The Union with Denmark lasted between 1388 – 1814) – 434 years.
“Known as the 400-Year-Night.” Norway joined the Kalmar Union of all the Nordic countries ( ) in 1388.
The KALMAR UNION 1388 - King Magnus VII ruled Norway to 1350 when his son became Haakon VI. He married Margaret, daughter of King Valdemar IV of Denmark. In 1379 his son Olaf IV, at ten, accession to both the thrones of Norway and Denmark led to a personal union. Olaf's mother, Queen Margaret, managed the affairs of Denmark and Norway and wanted a union with Sweden, by having Olaf elected to the Swedish throne. Olaf IV died suddenly in 1388 and Denmark and Norway crowned Margaret as a temporary ruler. Queen Margaret decided on Eric of Pomeria, grandson of her sister to be king. Thus at an all-Scandinavian meeting held at Kalmar, Eric was elected King of the Scandinavian countries. Royal politics resulted in personal unions between all the Nordic countries and the thrones of Norway, Denmark and Sweden were under the control of Queen Margaret - known as the KALMAR UNION. (In 1521 Sweden broke out of the UNION)

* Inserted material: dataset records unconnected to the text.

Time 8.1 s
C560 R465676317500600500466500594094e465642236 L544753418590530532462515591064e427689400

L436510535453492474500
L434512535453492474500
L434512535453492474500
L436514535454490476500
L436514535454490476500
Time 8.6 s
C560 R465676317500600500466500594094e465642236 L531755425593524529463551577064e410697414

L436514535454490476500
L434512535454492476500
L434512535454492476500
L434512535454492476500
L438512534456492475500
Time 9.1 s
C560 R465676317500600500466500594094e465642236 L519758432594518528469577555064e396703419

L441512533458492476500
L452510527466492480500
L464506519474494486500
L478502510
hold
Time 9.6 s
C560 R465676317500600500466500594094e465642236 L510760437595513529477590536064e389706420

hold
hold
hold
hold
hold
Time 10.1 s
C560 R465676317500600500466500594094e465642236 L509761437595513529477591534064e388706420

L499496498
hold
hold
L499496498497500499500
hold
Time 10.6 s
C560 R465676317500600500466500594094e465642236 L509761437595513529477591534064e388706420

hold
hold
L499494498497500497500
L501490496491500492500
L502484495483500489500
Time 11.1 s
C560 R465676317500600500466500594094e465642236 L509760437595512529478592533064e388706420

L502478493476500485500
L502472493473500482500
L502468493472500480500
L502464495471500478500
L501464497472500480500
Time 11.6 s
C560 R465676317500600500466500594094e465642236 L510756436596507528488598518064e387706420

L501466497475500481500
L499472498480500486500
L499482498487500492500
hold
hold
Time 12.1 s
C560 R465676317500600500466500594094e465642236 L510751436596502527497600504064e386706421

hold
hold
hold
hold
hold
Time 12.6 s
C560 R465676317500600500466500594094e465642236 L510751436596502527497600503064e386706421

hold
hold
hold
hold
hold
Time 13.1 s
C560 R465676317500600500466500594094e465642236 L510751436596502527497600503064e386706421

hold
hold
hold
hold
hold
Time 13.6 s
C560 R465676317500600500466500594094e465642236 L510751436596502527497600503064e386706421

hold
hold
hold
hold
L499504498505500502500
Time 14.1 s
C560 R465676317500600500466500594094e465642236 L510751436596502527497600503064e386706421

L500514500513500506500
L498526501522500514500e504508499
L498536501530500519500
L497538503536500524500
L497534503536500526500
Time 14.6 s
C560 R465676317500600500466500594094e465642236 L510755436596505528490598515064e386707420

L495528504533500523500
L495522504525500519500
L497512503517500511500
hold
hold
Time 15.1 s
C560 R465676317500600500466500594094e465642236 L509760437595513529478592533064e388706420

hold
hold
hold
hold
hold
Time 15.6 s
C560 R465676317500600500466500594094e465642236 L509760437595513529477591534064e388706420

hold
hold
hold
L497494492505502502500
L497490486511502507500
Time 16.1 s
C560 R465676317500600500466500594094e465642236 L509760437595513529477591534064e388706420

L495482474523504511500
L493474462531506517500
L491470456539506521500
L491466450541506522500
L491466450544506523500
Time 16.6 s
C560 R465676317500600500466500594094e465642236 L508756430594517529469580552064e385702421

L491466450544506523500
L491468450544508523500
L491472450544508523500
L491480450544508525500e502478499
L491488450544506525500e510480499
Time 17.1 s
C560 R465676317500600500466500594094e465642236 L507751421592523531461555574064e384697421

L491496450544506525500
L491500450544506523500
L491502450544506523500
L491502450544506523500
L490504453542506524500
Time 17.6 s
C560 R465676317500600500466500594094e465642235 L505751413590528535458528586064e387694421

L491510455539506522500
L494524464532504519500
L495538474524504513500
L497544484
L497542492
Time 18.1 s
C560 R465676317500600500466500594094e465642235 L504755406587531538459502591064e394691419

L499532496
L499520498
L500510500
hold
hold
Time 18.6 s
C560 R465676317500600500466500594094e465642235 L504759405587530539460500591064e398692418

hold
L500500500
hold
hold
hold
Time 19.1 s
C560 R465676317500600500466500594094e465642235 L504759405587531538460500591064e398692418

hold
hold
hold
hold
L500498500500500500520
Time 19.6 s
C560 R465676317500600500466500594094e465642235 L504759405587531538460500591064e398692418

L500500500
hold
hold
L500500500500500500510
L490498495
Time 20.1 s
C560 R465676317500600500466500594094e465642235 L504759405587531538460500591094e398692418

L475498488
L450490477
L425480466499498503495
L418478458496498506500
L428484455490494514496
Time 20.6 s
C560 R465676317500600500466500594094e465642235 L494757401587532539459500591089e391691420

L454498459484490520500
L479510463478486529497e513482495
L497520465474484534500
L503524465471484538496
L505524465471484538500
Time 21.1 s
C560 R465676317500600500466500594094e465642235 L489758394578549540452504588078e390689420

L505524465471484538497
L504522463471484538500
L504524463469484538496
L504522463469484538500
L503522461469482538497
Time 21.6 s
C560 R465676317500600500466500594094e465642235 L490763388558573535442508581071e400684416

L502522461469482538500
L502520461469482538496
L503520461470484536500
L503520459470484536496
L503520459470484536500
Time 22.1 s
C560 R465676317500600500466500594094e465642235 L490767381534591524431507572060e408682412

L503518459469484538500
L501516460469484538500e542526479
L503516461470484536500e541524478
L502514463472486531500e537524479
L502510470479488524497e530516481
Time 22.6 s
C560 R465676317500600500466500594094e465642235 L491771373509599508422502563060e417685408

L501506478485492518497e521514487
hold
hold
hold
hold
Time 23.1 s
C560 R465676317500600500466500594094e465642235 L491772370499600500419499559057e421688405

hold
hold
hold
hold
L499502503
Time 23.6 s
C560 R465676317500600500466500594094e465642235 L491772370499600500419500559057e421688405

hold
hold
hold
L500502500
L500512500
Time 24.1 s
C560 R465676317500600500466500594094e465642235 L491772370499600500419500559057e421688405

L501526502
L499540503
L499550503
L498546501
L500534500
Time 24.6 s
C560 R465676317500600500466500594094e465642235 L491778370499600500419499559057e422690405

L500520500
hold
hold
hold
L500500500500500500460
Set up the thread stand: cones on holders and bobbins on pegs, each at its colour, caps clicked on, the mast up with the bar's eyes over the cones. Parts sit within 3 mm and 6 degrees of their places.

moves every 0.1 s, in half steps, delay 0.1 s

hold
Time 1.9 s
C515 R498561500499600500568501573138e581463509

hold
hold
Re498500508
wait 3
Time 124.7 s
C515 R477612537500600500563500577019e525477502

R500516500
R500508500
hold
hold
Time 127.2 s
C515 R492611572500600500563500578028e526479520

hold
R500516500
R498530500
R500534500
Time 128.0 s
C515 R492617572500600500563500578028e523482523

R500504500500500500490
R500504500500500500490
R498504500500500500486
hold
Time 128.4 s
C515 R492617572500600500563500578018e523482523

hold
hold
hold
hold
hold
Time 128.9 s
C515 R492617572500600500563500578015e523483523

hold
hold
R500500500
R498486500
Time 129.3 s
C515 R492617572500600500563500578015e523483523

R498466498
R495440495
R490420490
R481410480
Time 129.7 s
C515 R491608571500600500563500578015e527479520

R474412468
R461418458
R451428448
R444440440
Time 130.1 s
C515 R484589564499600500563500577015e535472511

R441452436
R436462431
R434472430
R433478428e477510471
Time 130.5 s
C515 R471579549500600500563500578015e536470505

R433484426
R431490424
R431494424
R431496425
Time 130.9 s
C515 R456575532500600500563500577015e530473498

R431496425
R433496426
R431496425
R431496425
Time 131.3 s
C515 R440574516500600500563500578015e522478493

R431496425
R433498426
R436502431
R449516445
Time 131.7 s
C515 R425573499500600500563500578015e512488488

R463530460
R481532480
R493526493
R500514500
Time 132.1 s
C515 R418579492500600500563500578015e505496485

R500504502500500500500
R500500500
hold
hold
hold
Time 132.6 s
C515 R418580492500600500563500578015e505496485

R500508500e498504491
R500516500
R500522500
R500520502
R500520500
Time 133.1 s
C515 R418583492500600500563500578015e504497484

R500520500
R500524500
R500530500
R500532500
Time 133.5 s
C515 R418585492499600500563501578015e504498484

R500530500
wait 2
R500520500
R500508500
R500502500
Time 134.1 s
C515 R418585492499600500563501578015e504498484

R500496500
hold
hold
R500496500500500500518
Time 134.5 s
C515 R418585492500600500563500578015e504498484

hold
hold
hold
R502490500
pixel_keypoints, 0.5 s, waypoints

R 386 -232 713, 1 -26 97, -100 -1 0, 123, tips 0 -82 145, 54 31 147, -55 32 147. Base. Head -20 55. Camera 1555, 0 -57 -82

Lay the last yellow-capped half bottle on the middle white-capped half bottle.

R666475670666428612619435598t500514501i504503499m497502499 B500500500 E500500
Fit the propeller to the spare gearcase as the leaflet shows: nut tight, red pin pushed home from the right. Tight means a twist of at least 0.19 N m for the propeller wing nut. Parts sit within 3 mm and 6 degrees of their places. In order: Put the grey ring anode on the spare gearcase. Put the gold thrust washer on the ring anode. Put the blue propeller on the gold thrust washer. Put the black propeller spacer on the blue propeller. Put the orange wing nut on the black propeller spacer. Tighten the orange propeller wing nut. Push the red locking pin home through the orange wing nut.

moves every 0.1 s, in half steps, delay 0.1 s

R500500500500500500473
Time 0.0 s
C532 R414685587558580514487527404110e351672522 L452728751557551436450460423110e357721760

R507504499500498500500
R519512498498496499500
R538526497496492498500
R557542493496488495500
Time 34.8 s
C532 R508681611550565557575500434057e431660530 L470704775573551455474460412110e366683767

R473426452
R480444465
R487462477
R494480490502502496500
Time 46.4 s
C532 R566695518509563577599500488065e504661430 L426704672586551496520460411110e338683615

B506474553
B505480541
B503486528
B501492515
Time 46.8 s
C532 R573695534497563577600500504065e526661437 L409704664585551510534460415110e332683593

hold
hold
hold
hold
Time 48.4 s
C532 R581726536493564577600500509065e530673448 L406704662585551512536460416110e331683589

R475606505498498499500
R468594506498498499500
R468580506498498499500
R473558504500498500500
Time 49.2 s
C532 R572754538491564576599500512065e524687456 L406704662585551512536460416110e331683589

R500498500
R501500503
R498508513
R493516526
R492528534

The "400-Year Night” - Norway remained in a union with Denmark until 1814, a total of 434 years. In the 19th century, the national romanticism was known as the "400-Year Night", since the kingdom’s entire royal, intellectual and administrative power was centred in Copenhagen Denmark. Denmark supported Norway's needs for grain and food supplies, while Norway supplied Denmark with timber, metal, and fish. A great famine of 1695–96 killed 10% of Norway's population. The harvest failed in Scandinavia at least nine times between 1740 and 1800, with great loss of life. After Denmark–Norway was attacked by the UK in the Battle of Copenhagen, it entered into an alliance with Napoleon. Denmark lost in 1814, and ceded Norway to the king of Sweden, while the old Norwegian provinces of Iceland, Greenland, and the Faroe Islands remained with the Danish crown. 

**Norway took this opportunity to declare independence and adopted a constitution based on American and French models, and elected the Crown Prince of Denmark and Norway, Christian Frederick king in 1814. This is the famous Syttende Mai (Seventeenth of May) holiday celebrated by Norwegians and is the Norwegian Constitution Day.
Norwegian-Swedish War and Union with Sweden 1814 - Norwegian opposition to the great powers' decision to link Norway with Sweden caused war to break out. Sweden's military was not strong enough to defeat the Norway and Norway's treasury was not large enough to support a long war. British and Russian navies blockaded the Norwegian coast. They were forced to negotiate Convention of Moss and Union with Sweden. Christian Frederik abdicated the Norwegian throne and authorised the Parliament of Norway to make the necessary constitutional amendments to allow for the Personal union that Norway was forced to accept. On 4 November 1814 the Parliament (Storting) elected Charles XIII of Sweden as king of Norway.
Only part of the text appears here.